I’m pleased to see the boundaries of acceptable discourse edge open a bit wider.
Glad to hear someone mention manufacturing. I like what Parker is saying but will labour follow through. Look at Singapore. They have the highest rate of income per capita and their population is very similar and a lot less land! The only way it can be done is through tax incentives because the labour here can’t compete with asia. I don’t mean bringing in the banks to shuffle money around. Ireland did it and paid a heavy price. If banks get complete tax subsidies, then they become parasites. Draco is somewhat right about regulating the free market to a certain degree, particularly banks. But too much will stifle manufacturing. Fisher and Pykle didn’t have to go offshore if there were tax incentives to keep them here. Maybe that is what Parker is talking about.

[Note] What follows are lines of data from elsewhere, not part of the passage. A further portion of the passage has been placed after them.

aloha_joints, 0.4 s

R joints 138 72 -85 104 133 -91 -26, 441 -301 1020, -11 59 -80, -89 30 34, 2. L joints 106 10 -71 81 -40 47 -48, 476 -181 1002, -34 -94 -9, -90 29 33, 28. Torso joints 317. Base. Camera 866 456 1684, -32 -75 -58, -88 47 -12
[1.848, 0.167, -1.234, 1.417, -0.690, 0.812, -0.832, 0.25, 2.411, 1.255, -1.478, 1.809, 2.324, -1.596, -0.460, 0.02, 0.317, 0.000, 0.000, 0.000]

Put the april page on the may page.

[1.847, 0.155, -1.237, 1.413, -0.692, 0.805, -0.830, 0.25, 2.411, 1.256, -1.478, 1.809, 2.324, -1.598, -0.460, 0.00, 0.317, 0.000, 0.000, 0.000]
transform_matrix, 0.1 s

Bollocks. There’s a number of ways to do it but, as history shows, maintaining the capitalist free-market system through subsidies isn’t one of them.

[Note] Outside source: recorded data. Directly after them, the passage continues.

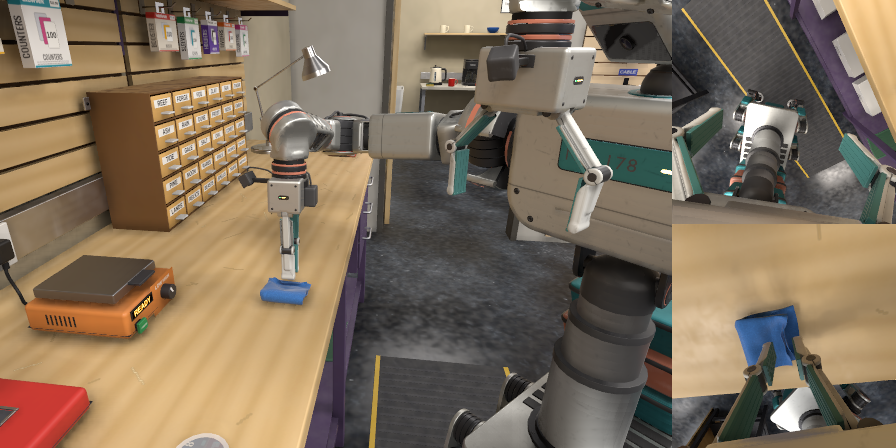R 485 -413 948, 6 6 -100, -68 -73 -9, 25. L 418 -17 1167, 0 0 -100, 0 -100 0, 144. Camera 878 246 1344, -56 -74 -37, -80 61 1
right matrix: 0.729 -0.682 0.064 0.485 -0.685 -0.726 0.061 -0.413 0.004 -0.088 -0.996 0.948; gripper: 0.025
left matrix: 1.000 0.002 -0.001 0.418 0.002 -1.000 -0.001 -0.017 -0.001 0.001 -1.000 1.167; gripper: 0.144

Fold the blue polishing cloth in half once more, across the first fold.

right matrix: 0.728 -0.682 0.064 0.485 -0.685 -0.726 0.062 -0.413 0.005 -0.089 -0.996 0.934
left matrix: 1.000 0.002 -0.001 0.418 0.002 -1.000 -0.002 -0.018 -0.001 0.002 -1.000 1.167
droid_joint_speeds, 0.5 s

They didn’t have to go offshore so I suspect that even if we had given them
subsidiestax incentives they still would have left. Probably used thesubsidiestax incentives to help fund their move.As for Singapore, well, they still have poverty issues.
They didn’t have to go offshore so I suspect that even if we had given them subsidies tax incentives they still would have left. Probably used the subsidies tax incentives to help fund their move.

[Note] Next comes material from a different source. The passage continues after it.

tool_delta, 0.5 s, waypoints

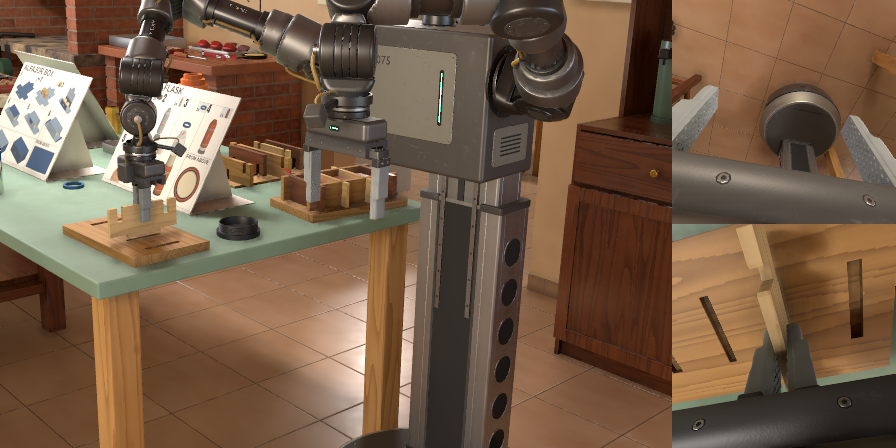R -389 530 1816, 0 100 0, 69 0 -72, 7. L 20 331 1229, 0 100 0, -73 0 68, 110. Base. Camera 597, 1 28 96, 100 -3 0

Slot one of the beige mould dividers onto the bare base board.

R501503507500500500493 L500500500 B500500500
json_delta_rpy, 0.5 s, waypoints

So, your saying regulate all the private sector.. it’s been done but didn’t work. It’s called communism. To fund their move? That’s a generalization. There was no effort to keep them here only a “bad bad employer looking for cheap labour” from Helen Clark and Labour. Your response?? “good riddance.” But tell that to the employees that lost their jobs.
http://sg.news.yahoo.com/s%E2%80%99pore-is-now-richest-in-the-world.html
I thought it was great that he committed to supporting manufacturing in New Zealand, to a union audience.
He did not lay out any policy instruments to do so – hopefully they won’t leave these announcements to the last minute like last time.
I had no idea that he had had a major accident while labouring on a road working gang. Interesting.
He clearly cribbed pretty heavily from Wayne Swan’s speech a month ago. Sure he didn’t need to do that. OK, he’s not Sam Seabourne or William Saphire, but yinno….
If Labour can do ten more of these in two months they will begin to turn the tide away from the arcane and Byzantine internal politics and start making some policy stories, like a good Opposition.
Definitely a solid meat and two veg effort.
Jack
Lets look at Singapore not through tinted glasses.
The Singapore model of Governance – restricting political freedoms for security and the greater economic good – is that it only works if the ruling elite, and above all the man at the helm, leads by example, avoids the temptations offerred by high office and near-total control of the political apparatus.
And I love going to Singapore.
Could not see New Zealanders accepting these disciplines, where it is believed wrongly that Jack is still as good as his master. There is an enormous class systems in Singapore.
… on top of Labour’s other macro-economic policies which include a capital gains tax
Wait, capital gains tax is back on now?